On Friday, CleanTechnica brought you news of an exciting commitment to sustainability by big-city mayors in the European Union. Also news last week: Latin American mayors racked up wins for joining the international Compact of Mayors, the world’s largest cooperative city effort to date to implement meaningful, sustainable local actions that will help address climate change globally.
At the same meeting, 20 global C40 cities signed a powerful agreement to a City Clean Bus scheme that could green 142,217 municipal buses all over the world by 2020. Shifting all of them to zero-emission buses would reduce emissions to 2.28 million tons of CO2 equivalent annually.
The international C40 group includes 75 large and engaged cities, five of them (Amman, Durban, Jaipur, Quito, and Salvador) inducted just two weeks ago. UN Special Envoy for Cities and Climate Change and C40 Board President Michael R. Bloomberg, former mayor of New York, commented:
“The C40 network keeps growing because more and more cities are finding opportunities to confront climate change in ways that improve people’s lives today. For the U.N. climate treaty negotiations this December to be successful, nations will have to commit to doing more and acting faster to shrink their carbon footprints—and cities, including the five new members of C40, are helping point the way forward.”
The Latin American mayors convened at the C40 Latin American Mayors Forum, Friday’s one-day climate meeting in Buenos Aires. They included México City Mayor Miguel Ángel Mancera, Buenos Aires Mayor Mauricio Macri, Rio de Janeiro Mayor Eduardo Paes, and former President of México and Chair of the Global Commission on the Economy Felipe Calderón. These and other Latin American cities (both C40 members and nonmembers) have a huge potential to reduce global atmospheric pollution by greenhouse gases. Together, they could cut emissions by an estimated 2,500 MtCO2 by 2030 (equivalent to taking 526 million cars off the road).

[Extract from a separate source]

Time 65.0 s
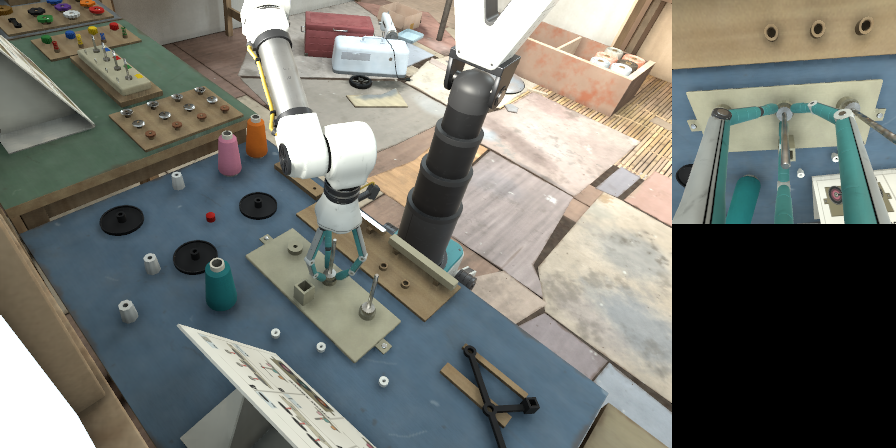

The full list of signatories:
C40 Cities: Bogotá, Buenos Aires, Caracas, Curitiba, Lima, Mexico City, Quito, Rio de Janeiro, São Paulo
Non-C40 Cities: Asunción, Belo Horizonte, Cali, Cordoba, Fortaleza, La Paz, Panama, Santiago, Santo Domingo, Tegucigalpa, Valparaíso
Said C40 Chair and Rio Mayor Paes about the call to decarbonize urban mass transit:
“By taking these decisive steps here today, Latin American cities are leading the way in driving urban action that reduces greenhouse gas emissions and climate risks, while increasing the health, wellbeing and economic opportunities of urban citizens…. Mayors, through networks such as the C40, are learning from each other, exchanging ideas, and thereby accelerating local action on the ground. Today’s event is testament to this promising trend.”

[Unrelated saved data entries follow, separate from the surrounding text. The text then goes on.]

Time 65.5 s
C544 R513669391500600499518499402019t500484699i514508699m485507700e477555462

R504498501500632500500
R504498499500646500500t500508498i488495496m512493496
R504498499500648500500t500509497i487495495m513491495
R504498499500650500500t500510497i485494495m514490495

In addition to Latin American cities, many C40 cities in Africa, Asia, Europe, and North America also support the City Clean Bus Declaration of Intent:
- Africa: Addis Ababa, Cape Town, Johannesburg, Tshwane
- Europe: Copenhagen, London, Madrid, Oslo, Warsaw
- Latin America: Bogotá, Buenos Aires, Caracas, Curitiba, Mexico City, Quito, Rio de Janeiro, Salvador
- North America: San Francisco
- East Asia: Seoul
- Southeast Asia: Jakarta
Non-C40 Latin American cities that have expressed support for the declaration include Asunción, Belo Horizonte, Cordoba, Fortaleza, La Paz, Santo Domingo, Tegucigalpa, and Valparaíso.
Mayor Bloomberg notes:
“Cities across Latin America are doing smart work to make people’s lives better while also shrinking carbon footprints, in many cases by finding new ways to expand mass transit. Making a commitment to the Compact of Mayors is another important step forward for Latin American cities, because it will help them set clear climate goals, measure their progress, and share best practices with the rest of the world. With the U.N.’s Climate Change Conference in Paris just around the corner, cities around the region are providing leadership at a critical time.”

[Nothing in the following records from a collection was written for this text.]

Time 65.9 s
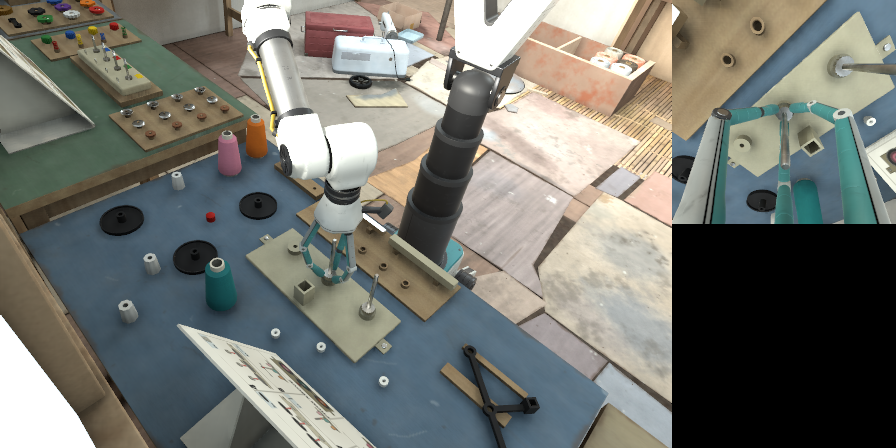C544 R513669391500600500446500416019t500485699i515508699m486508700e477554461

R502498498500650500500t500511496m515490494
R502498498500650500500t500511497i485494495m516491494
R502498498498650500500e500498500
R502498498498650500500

President Calderón adds: “In signing the new Compact of Mayors today, mayors are not only committing to accelerate the transition to a low-carbon, more resilient economy, converting major cities’ potential to reduce emissions into a reality. They’re also providing a concrete example for their national governments to follow in the Paris climate conference later this year.”
Committing to the international Compact of Mayors, the other action taken Friday, will accelerate the cities’ transition to low-carbon, more resilient economies. It involves each city compiling a GHG inventory using the new GPC standard for city-scale emissions to help prepare for site-specific hazards and vulnerabilities and create a target-oriented climate action plan.
Mexico City Mayor Mancera points out that “implementing and promoting clean mass transit systems in cities not only reduces emissions and enhances air quality,” but also has “the potential to greatly improve liveability and social inclusion, connecting people to economic opportunities.” It’s a very good example of “an international group with common interests driving climate action faster than a top-down incentive could.”